Economic sustainability is often and unfortunately seen as an altogether different concept, however it is a consequence of a combination of market forces, farm size, land values, land capability, degradation status and farm management skills.

Causes of unsustainability

The primary cause of non-sustainability has been the over-use of our lands, driven by societal expectations and support, fostered by a widespread lack of knowledge of the consequences of over-use, and aided and abetted by the quite natural short term self interest of individual farmers. Legislation favouring closer settlement for misguided social objectives, drought relief measures favouring farmer welfare to the detriment of land condition and incentives for land clearing for narrowly-based developmental objectives have been major contributing causes. Sustainable land management is tragically still hampered by out-dated legislation in some States (2).

However no one group can be blamed for any lack of sustainability.

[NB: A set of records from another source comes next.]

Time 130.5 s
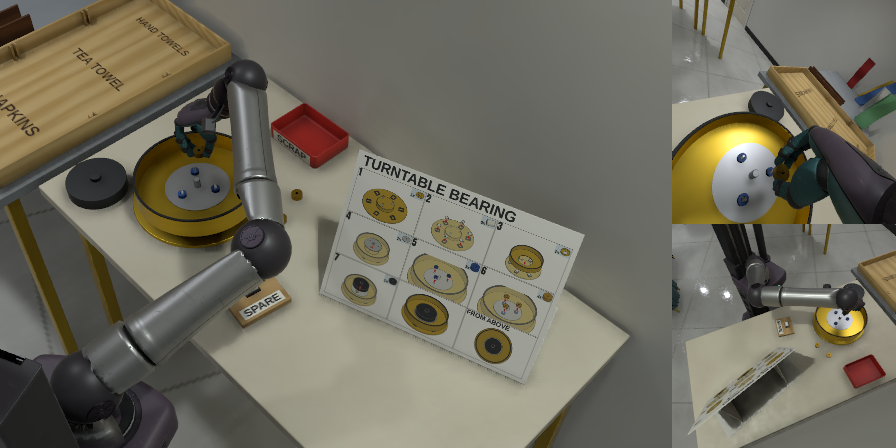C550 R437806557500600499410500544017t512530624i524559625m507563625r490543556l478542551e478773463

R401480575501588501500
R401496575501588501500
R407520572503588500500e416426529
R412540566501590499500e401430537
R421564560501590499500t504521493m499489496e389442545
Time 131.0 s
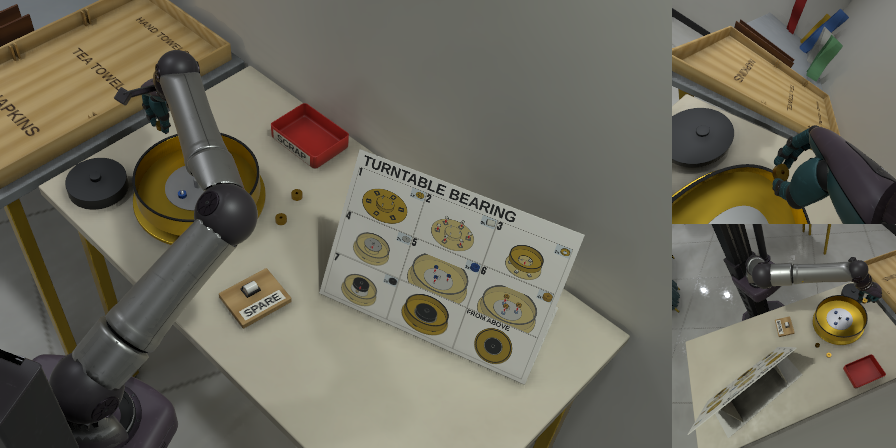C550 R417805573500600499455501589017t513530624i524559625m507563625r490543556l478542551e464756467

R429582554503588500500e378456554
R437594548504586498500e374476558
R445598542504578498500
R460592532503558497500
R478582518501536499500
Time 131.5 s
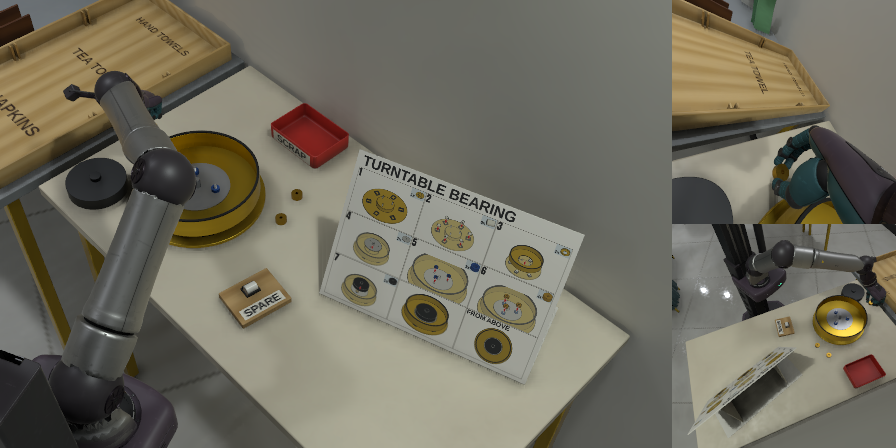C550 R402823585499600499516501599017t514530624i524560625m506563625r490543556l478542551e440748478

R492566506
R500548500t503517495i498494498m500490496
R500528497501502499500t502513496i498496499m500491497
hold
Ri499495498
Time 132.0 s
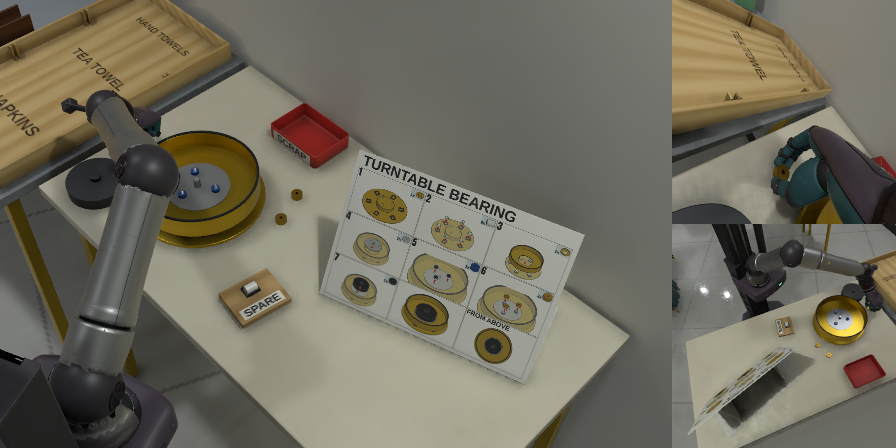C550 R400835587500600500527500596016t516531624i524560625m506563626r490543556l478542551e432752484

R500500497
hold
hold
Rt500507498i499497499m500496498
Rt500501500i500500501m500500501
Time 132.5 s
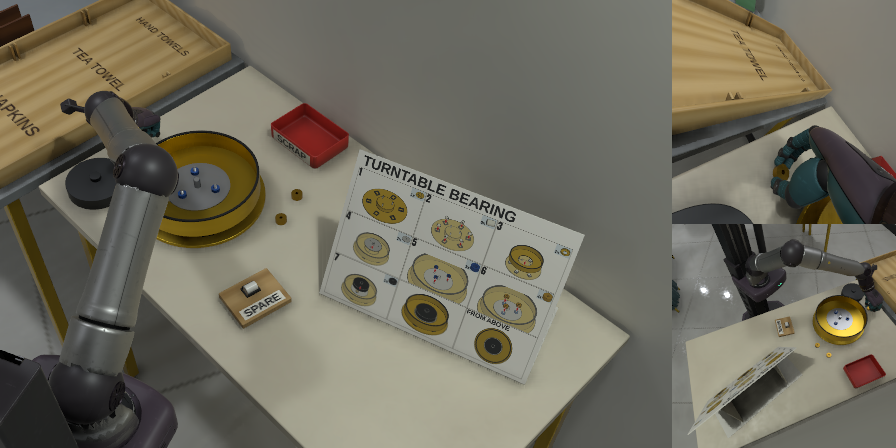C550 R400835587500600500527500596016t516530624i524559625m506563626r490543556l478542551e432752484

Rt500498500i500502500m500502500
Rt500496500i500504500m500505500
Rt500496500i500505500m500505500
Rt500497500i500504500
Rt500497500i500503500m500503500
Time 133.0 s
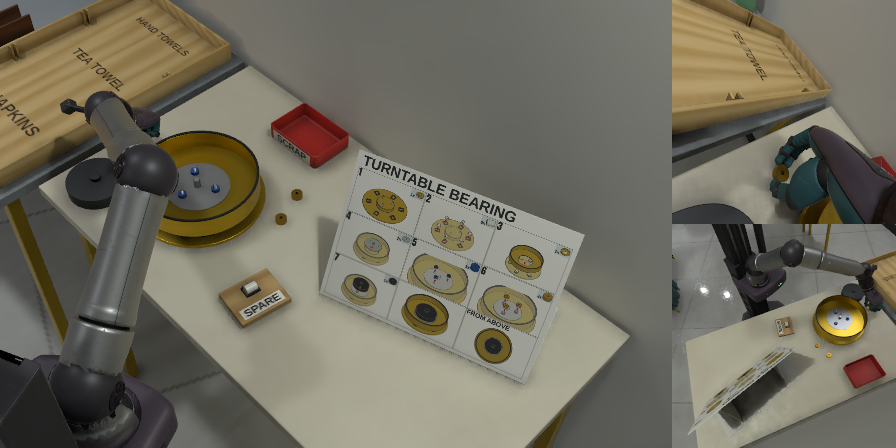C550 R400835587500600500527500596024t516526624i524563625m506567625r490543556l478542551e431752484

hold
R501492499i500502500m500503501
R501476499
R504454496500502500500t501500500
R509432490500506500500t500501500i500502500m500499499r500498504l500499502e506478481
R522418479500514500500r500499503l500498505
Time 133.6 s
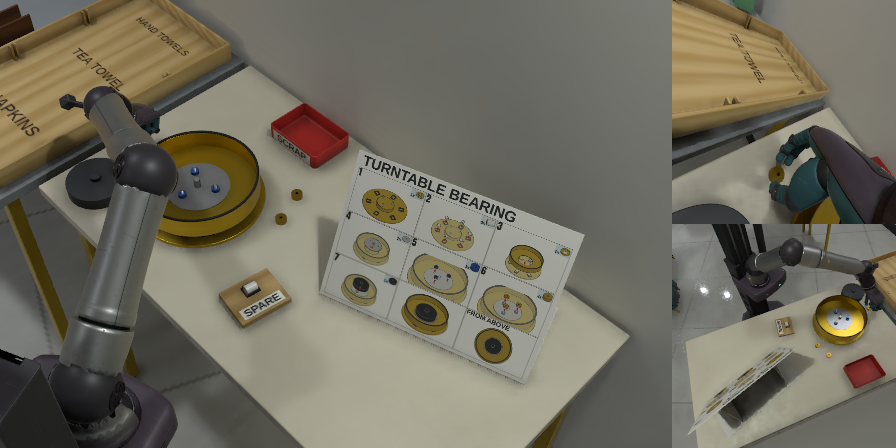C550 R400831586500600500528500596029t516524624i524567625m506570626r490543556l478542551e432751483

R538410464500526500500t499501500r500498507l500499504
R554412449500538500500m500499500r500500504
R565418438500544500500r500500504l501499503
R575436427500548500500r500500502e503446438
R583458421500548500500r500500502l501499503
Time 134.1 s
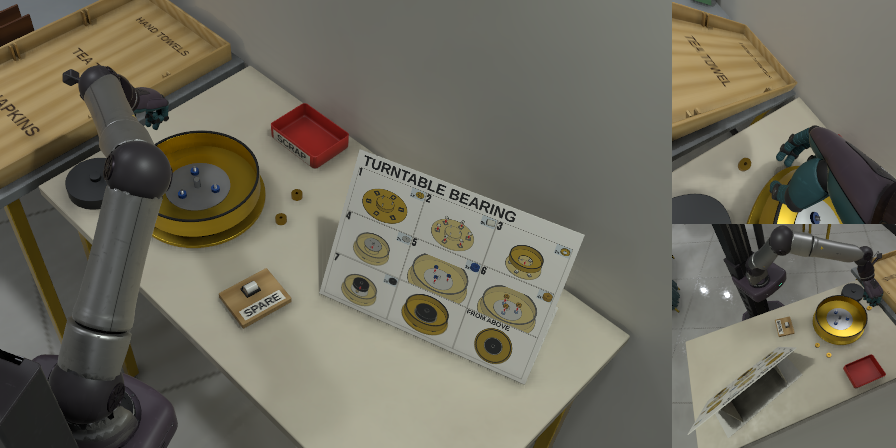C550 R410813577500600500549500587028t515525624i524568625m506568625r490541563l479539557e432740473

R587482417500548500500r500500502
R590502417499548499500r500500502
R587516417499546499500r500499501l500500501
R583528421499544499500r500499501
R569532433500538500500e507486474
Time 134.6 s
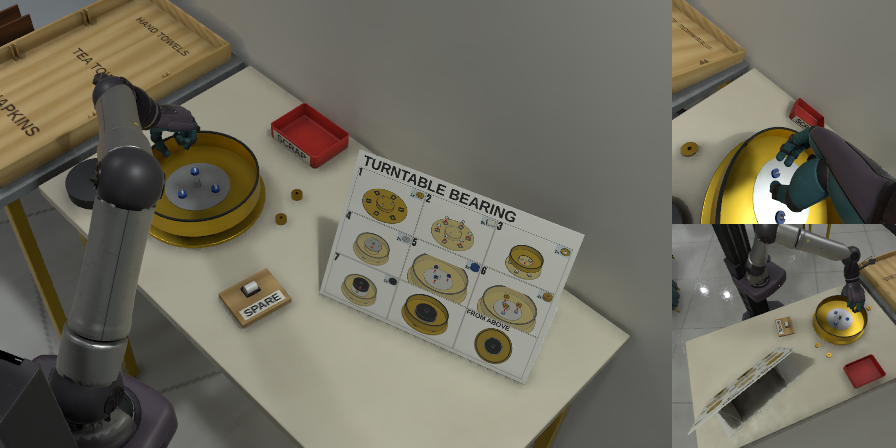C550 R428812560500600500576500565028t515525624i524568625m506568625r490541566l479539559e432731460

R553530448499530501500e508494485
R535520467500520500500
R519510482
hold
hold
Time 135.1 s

White Australians have treated their lands differently to the ways in which land has been managed in many other societies, and far removed from the gentle, rhythmic yet disciplined ways in which black Australians treated the same land.

Black Australians treated land as if it had a soul (which it did of course to them), whereas white Australians so often treated their land as a means to an end. A way of becoming wealthy, a means of earning income, an economic resource to be exploited once our basic needs for food and fibre had been satisfied.

Australians have used land for economic purposes, for private gain and business growth, for a mere 200 years or eight generations. We have used land in ways that were wasteful of natural resources seen at the time to be of little economic value. Forests, bushland (pejoratively described as scrub), mallee stumps, cereal stubbles, native grasses and surplus rainfall were all systematically destroyed or discarded as valueless, whereas all are now recognised, valued, conserved or being slowly replaced.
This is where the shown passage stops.